In so many ways, the new location of beloved Sellwood coffee shop Either/Or feels just like what owner Ro Tam wanted to do all along.

Opened five years ago in Sellwood, the original Either/Or remains a quaint spot to grab Tam’s famous Tanglewood chai or a coffee mocktail, and read poetry magazines. But it seems that Tam had an eye for more: In 2016, she and her brother Simon opened Tam, serving excellent wonton soup harkening back to the family’s Taiwanese roots. After just a few months, however, a flood closed the shop for good.

Now on North Williams, the second Either/Or is a restaurant, coffee shop, and/or bar, depending on the time of day. Tam teamed up with two of the former minds behind the Scandinavian-influenced Fenrir, Tyler Hauptman, Angela Fink, and Ian Wilson. Fink is the bar manager behind the slushy and cocktail program, Hauptman is their wine guy, while Wilson is the menu man.

The result is a place where you could hypothetically spend an entire day inside Either/Or’s emerald green walls, listening to whatever’s spinning on the twin turntables. Start in the morning with an espresso flight ($8) starring a strangely salty but great Costa Rican blend and one adorable shortbread cookie, alongside a plate of griddle-fresh breakfast tacos heaped with egg, beans, and salsa ($9). Ease into afternoon with an “am cocktail” of Campari and cold brew, and finish the night sucking down a classic steak tartare with capers and egg yolk ($12), and the amazingly smoky yet fresh Devil in a White Dress ($10), a blend of Scotch, crème de cacao, St. Germain, lemon, and egg white.

The food menu is a mish-mash of influences, with a plate of two soft boiled eggs in cups with bread, cheese, and jam ($9) sitting next to a Chinese sausage bowl ($10), rice topped with sweet sausage, kimchi, bok choy, and a six-minute egg. The bowls are available all day, and I’d happily eat the pork belly bowl—braised super soft and oozing soy richness—at any time. (Like any proper coffee shop, pastries are also available at the counter). The only misstep we tried were the nachos, with chips fried to order, mostly because to fully load the plate with house-made chorizo and avocado (because duh), this usually cheap bar food classic runs up to $15. They’re good nachos, but they’re not $15 good.

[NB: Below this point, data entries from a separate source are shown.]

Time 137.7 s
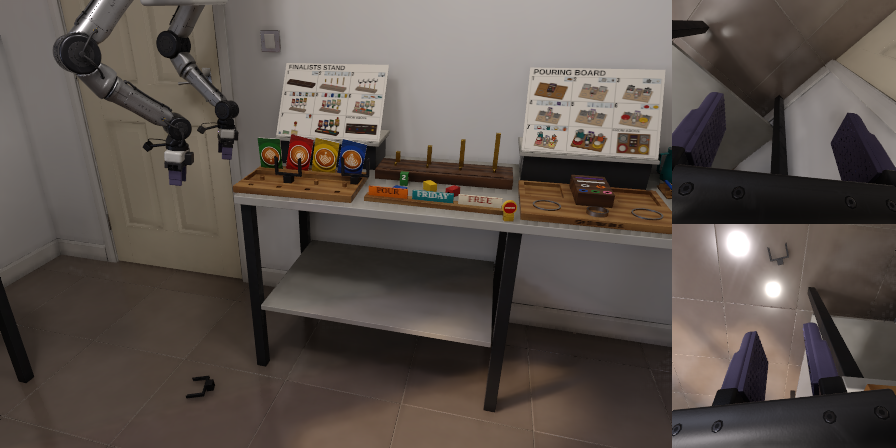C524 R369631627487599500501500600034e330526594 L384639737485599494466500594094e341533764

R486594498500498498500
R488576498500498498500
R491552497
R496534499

In the winter, Tam promises to bring back her long-lost wonton soup—and between this ball-sweaty July heat and that, I’m stanning January big time.

Either/Or in Sellwood made its name on non-alcoholic coffee cocktails like the cold brew Old Fashioned ($5). On North Williams, the menu is expanded to include newcomers like the excellent Coffee Flip ($7), cold brew and Tanglewood chai shaken with a raw egg, and topped with nutmeg and an orange twist. In a city where I constantly think I’ve had ALL things coffee, this was a delightful something I’d never seen before.

Hauptman, who’s coming off a couple of years at Pizza Jerk, took his slushie game with him to Either/Or, and it’s worth grabbing a cup of whatever is swirling away. But don’t skip the mixed drinks, which make great use of coffee, Tanglewood chai, and sodas, like the Dirty Chai ($11), which mixes bracing blackstrap rum with chai and cold brew. Just don’t have more than one or you risk being up all night—unless that’s your goal. A tall glass of tequila with Tanglewood honey grapefruit soda, Campari, and lime ($10) sounded excellent, but wound up watered down on too much ice. No mind, every one of the $7 happy hour classic cocktails we tried packed a super solid liquor punch.

There have been a welcome stream of coffee shop-meets-restaurants opening across town (hey there, Proud Mary and Guilder!), but Either/Or seems to be the most successful at making the bar/restaurant/coffee shop prospect anything but an either/or choice.